Operationally, the earnings decline was broad. Adjusted EBITDA fell to about £1.4bn from £2.3bn, while adjusted operating profit declined to £814m from £1.55bn. The drivers were familiar across UK energy: lower commodity prices, outages across the UK’s nuclear reactor fleet, and weaker gas trading conditions that reduced opportunities and lifted caution.

Dividend rises even as earnings fall

One detail investors will debate is the dividend decision. Despite lower earnings, Centrica increased its full-year dividend by 22% to 5.5p per share and said it returned £1.1bn to shareholders over the year. That is a strong signal of confidence — but it also raises the stakes for execution on the investment programme, especially if the retail environment stays soft and trading conditions remain choppy.

Net cash is also moving in the direction the market notices. Adjusted net cash stood at just under £1.5bn at year-end, down from £2.9bn, reflecting the step-up in investment into regulated and contracted assets.

Asset sales reinforce the “recycle capital” message

Centrica has also been trimming around the edges to fund the shift. In recent weeks the company completed sales of three non-core energy solutions businesses in Europe for more than £80m, and it has been recycling capital out of legacy positions, including a final disposal from Spirit Energy assets linked to the North Sea, with a total transaction value around £98m. The strategic message is consistent: sell what doesn’t fit, redeploy into long-life infrastructure.

What investors will watch next

The immediate market question is whether today’s selloff is a reset or the start of a longer re-rating. In the near term, investors will want clearer visibility on how quickly Sizewell C and Grain LNG translate into stable, contracted returns, and whether British Gas can lift profitability while household usage remains weather-sensitive. They’ll also watch whether the buyback pause is brief, or a longer stand-down while capex stays elevated.

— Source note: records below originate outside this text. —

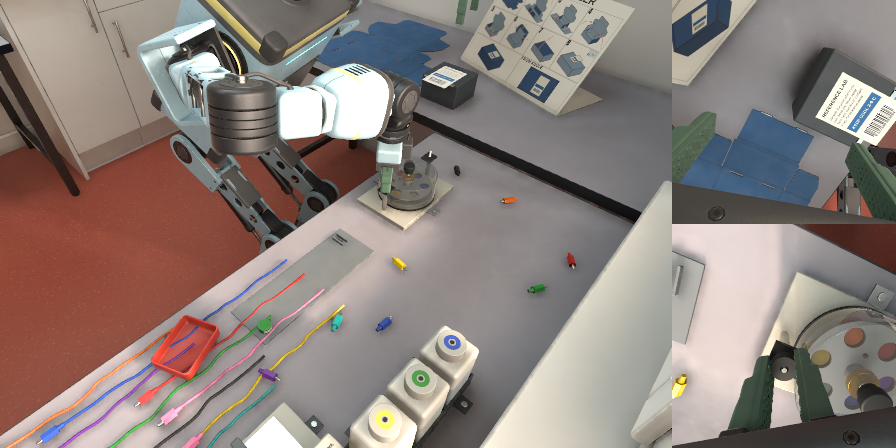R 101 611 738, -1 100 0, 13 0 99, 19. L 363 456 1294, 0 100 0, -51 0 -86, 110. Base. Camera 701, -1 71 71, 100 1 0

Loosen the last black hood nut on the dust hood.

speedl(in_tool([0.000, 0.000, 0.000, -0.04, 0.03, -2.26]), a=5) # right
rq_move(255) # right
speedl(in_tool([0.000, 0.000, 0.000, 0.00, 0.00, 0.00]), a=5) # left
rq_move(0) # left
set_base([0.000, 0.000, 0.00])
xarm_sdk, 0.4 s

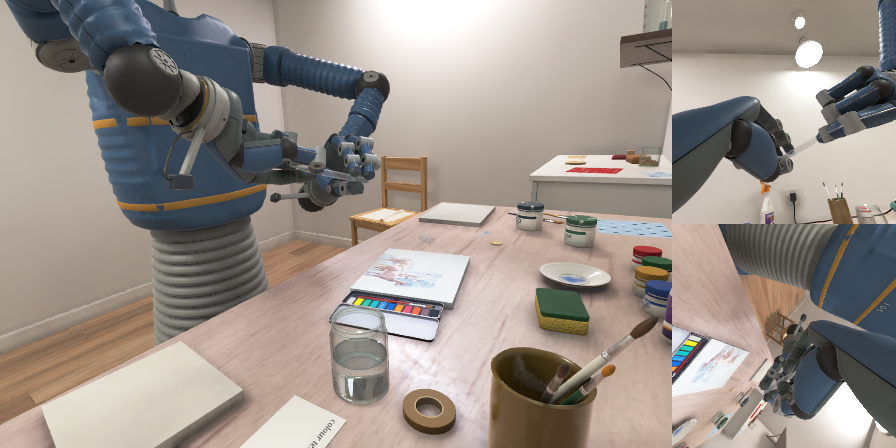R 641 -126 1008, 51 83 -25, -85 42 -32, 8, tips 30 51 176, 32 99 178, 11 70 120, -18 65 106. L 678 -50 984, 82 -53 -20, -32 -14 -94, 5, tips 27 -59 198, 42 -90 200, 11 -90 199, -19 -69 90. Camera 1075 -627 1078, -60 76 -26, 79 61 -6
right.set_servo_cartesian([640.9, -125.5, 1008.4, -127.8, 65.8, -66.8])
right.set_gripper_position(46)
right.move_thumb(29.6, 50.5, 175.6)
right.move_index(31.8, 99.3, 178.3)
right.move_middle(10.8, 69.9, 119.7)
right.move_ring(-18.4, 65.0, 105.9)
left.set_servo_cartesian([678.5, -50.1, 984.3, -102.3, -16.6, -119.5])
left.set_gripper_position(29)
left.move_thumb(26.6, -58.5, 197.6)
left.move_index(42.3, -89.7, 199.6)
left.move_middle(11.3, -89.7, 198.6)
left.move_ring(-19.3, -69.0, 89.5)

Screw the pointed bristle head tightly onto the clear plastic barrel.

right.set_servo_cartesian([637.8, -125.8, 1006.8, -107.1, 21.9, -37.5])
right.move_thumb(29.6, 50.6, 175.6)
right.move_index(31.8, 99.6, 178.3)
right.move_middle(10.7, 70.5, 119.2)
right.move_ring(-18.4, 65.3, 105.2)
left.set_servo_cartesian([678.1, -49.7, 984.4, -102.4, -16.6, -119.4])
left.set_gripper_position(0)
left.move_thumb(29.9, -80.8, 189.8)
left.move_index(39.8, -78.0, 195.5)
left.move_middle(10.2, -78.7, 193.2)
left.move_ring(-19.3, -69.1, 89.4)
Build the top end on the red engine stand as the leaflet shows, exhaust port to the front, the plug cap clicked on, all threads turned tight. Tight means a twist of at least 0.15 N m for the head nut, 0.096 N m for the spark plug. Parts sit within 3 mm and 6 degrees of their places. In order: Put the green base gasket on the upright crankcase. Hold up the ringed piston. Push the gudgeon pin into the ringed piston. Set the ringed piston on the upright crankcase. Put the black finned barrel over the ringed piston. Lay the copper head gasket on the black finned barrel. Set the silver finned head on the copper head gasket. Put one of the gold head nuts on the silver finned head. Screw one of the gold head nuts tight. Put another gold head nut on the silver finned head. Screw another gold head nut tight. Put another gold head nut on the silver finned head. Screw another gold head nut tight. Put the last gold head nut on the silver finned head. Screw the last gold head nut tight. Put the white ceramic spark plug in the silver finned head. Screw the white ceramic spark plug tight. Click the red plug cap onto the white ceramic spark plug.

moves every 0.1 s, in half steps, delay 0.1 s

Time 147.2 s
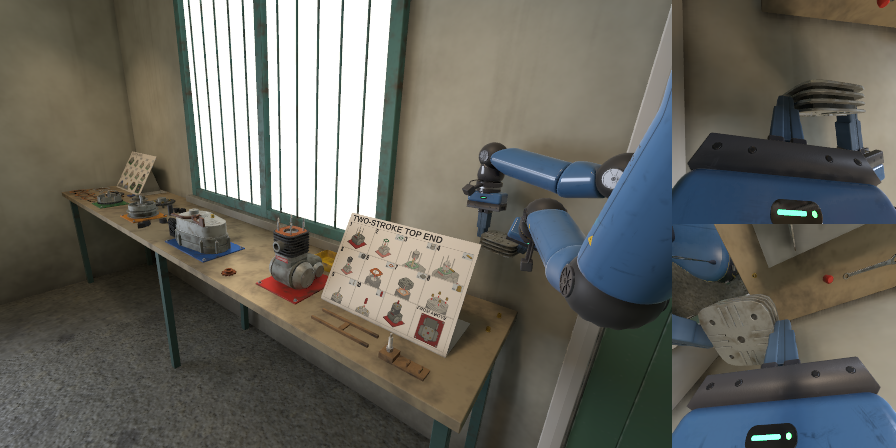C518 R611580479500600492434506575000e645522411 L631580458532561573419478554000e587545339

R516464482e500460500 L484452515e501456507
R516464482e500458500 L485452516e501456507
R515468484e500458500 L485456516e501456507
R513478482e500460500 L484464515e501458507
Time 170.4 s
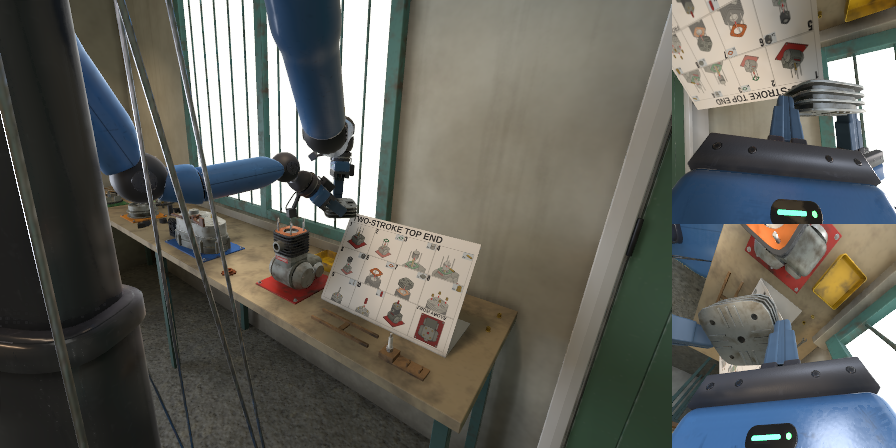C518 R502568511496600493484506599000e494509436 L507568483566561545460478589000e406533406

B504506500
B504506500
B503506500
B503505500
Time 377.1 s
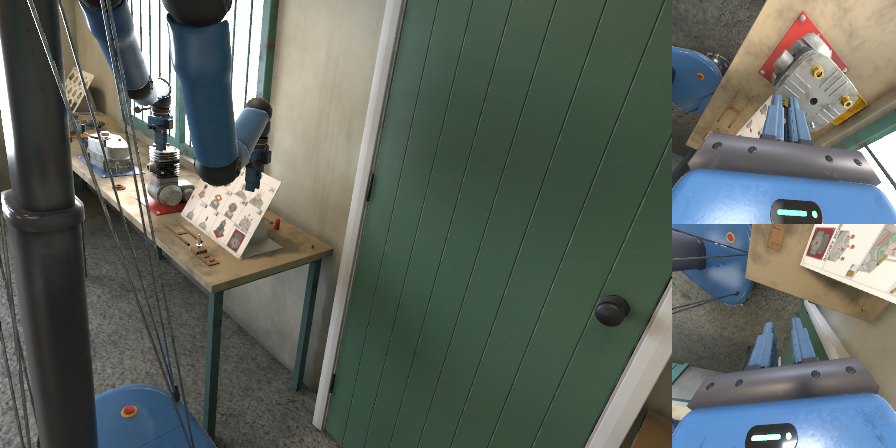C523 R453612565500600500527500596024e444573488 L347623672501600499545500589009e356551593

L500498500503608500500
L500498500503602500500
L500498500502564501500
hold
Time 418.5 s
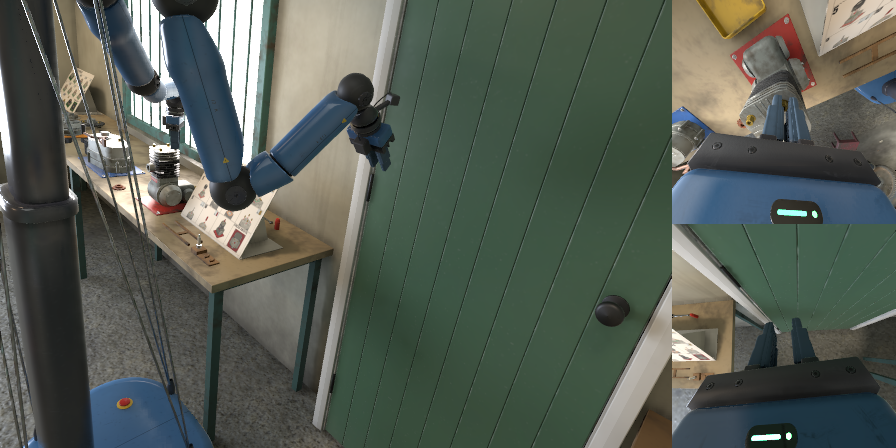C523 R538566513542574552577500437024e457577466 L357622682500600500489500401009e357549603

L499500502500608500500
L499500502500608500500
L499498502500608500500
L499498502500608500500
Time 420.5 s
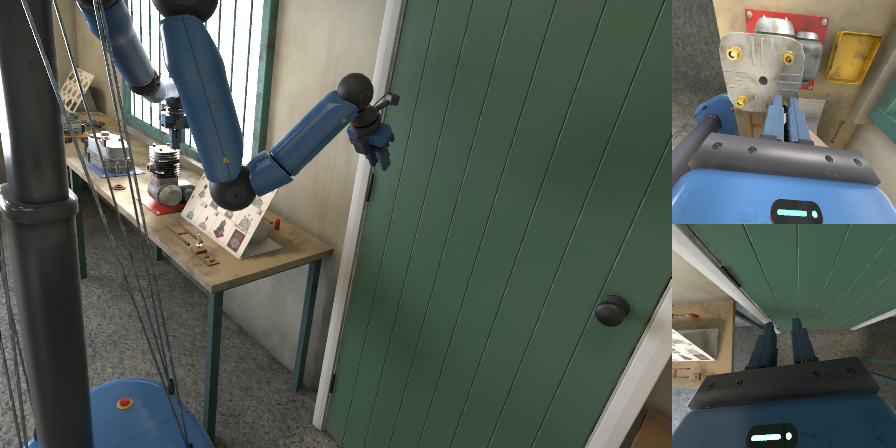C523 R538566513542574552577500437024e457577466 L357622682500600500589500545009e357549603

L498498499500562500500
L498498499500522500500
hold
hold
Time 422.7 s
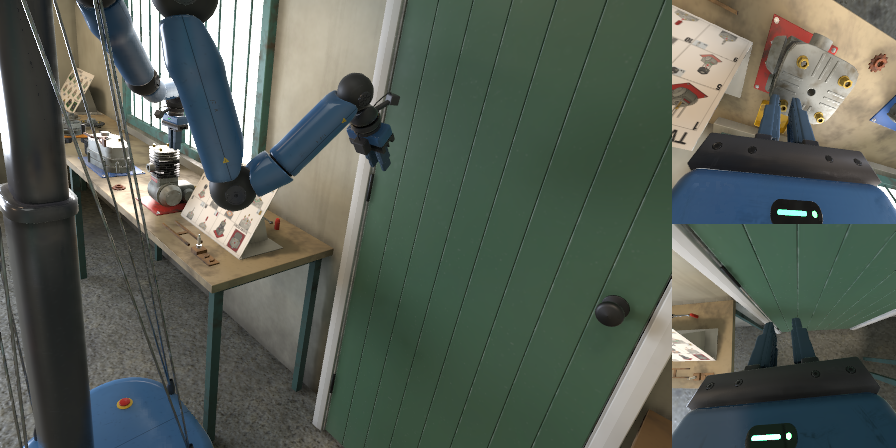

For the latest official market headlines on the move, Reuters coverage of Centrica’s buyback pause and profit drop is a useful reference point. For more UK market and FTSE 100 coverage on Swikblog, you can browse Swikblog and explore related posts via FTSE 100 updates.

The takeaway: Centrica is asking investors to trade a near-term buyback tailwind for a long-term infrastructure story. With profits down, capex up, and cash flow swinging negative, the market is demanding proof — and until it gets it, CNA looks set to stay volatile inside the FTSE 100.